On Averaging and Extrapolation for Gradient Descent
Alan Luner, Benjamin Grimmer
TL;DR
The paper analyzes how averaging and extrapolation of gradient-descent iterates affect worst-case convergence in smooth convex optimization, using Performance Estimation Problems to obtain exact guarantees. It proves that averaging the iterates cannot improve and often worsens performance for typical gradient-descent step patterns, while a simple extrapolation strategy with x_σ = x_0 + c(x_N − x_0) yields provable improvements that match the benefit of roughly O(sqrt(N/log N)) extra gradient steps, with the best results obtained for c up to a critical value c_crit ≈ 1 + Θ(1/√(N log N)). The results are shown to be tight via dual certificates and Hub er function constructions, and numerical experiments extend the insights to other first-order methods and real-world data, highlighting practical gains in memory-constrained settings. Overall, the work clarifies when extrapolation helps, quantifies the achievable gains, and demonstrates a cheap post-processing option to boost performance for smooth convex optimization.
Abstract
This work considers the effect of averaging, and more generally extrapolation, of the iterates of gradient descent in smooth convex optimization.

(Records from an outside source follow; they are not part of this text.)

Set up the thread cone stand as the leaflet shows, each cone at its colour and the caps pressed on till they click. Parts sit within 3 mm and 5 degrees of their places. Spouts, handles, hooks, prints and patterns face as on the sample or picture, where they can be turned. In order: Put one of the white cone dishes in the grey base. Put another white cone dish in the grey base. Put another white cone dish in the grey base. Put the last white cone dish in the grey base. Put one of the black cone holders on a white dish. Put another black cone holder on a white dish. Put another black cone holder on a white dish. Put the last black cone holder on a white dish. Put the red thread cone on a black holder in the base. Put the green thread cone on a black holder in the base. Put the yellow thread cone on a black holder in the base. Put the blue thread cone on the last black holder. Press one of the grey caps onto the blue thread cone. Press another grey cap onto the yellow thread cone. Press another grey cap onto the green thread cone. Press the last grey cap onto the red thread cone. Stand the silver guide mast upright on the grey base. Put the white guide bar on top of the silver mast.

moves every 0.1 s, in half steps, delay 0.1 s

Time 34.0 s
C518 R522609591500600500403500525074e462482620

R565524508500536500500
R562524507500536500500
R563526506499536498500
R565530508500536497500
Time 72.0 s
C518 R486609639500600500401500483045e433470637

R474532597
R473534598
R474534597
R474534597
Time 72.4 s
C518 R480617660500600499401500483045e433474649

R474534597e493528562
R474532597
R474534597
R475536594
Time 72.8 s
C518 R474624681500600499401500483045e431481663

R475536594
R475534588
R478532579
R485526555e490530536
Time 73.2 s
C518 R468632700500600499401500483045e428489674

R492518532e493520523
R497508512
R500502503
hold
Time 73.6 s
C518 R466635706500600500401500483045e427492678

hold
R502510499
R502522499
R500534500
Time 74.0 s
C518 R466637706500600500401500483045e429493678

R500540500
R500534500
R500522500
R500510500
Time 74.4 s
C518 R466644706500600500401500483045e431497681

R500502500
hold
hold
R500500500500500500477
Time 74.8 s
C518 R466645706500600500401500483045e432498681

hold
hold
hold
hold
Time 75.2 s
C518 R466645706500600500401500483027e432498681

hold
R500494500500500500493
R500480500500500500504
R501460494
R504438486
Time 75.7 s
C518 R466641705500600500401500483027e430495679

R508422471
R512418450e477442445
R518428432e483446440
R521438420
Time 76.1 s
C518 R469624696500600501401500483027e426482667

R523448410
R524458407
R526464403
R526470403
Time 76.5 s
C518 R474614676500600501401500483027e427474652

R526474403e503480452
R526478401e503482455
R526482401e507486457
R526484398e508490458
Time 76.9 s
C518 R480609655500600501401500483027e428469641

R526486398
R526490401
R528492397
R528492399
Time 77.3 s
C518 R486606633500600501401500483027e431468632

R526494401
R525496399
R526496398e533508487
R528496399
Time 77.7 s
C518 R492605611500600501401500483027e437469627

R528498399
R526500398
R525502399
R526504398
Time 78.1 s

After running the method, rather than reporting the final iterate, one can report either a convex combination of the iterates (averaging) or a generic combination of the iterates (extrapolation). For several common stepsize sequences, including recently developed accelerated periodically long stepsize schemes, we show averaging cannot improve gradient descent's worst-case performance and is, in fact, strictly worse than simply returning the last iterate. In contrast, we prove a conceptually simple and computationally cheap extrapolation scheme strictly improves the worst-case convergence rate: when initialized at the origin, reporting $(1+1/\sqrt{16N\log(N)})x_N$ rather than $x_N$ improves the best possible worst-case performance by the same amount as conducting $O(\sqrt{N/\log(N)})$ more gradient steps. Our analysis and characterizations of the best-possible convergence guarantees are computer-aided, using performance estimation problems. Numerically, we find similar (small) benefits from such simple extrapolation for a range of gradient methods.